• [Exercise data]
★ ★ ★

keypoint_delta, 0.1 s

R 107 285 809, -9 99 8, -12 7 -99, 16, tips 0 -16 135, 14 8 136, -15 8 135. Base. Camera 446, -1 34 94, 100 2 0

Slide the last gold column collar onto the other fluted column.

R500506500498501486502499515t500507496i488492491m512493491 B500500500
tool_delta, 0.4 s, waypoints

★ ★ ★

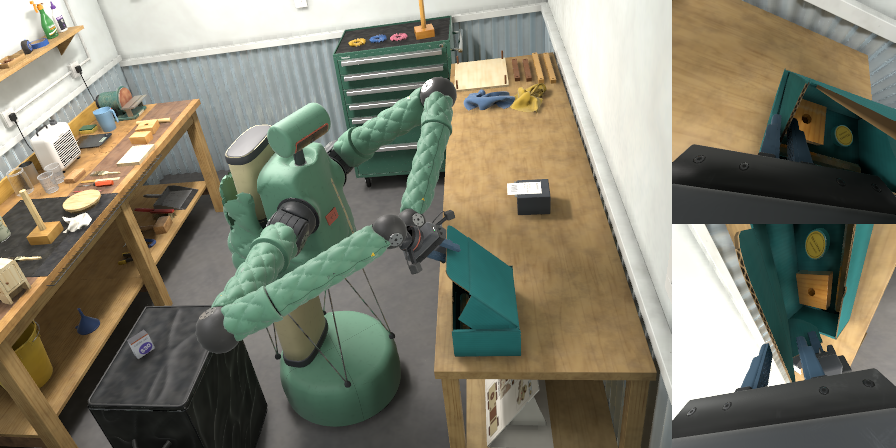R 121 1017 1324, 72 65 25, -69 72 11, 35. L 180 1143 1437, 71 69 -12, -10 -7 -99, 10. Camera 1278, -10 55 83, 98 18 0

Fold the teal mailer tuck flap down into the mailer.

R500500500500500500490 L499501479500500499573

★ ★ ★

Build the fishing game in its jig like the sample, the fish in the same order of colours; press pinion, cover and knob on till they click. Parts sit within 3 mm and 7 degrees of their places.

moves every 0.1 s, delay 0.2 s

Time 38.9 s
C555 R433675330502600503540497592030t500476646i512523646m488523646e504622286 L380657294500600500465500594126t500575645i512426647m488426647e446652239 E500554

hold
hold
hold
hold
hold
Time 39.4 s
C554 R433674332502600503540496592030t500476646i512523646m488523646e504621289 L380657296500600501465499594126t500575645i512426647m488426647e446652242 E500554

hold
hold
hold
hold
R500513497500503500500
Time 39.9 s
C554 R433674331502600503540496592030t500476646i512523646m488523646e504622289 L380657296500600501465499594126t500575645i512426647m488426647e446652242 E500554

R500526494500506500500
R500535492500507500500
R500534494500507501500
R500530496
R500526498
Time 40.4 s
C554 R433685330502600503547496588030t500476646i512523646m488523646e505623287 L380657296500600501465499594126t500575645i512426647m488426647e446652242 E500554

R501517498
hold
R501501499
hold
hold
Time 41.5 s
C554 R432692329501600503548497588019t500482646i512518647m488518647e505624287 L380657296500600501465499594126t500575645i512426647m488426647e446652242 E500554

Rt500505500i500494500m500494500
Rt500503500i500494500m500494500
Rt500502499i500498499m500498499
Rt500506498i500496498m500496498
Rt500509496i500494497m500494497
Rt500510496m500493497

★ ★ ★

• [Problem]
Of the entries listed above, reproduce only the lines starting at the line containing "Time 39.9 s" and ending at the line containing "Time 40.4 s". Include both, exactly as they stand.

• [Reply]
Time 39.9 s
C554 R433674331502600503540496592030t500476646i512523646m488523646e504622289 L380657296500600501465499594126t500575645i512426647m488426647e446652242 E500554

R500526494500506500500
R500535492500507500500
R500534494500507501500
R500530496
R500526498
Time 40.4 s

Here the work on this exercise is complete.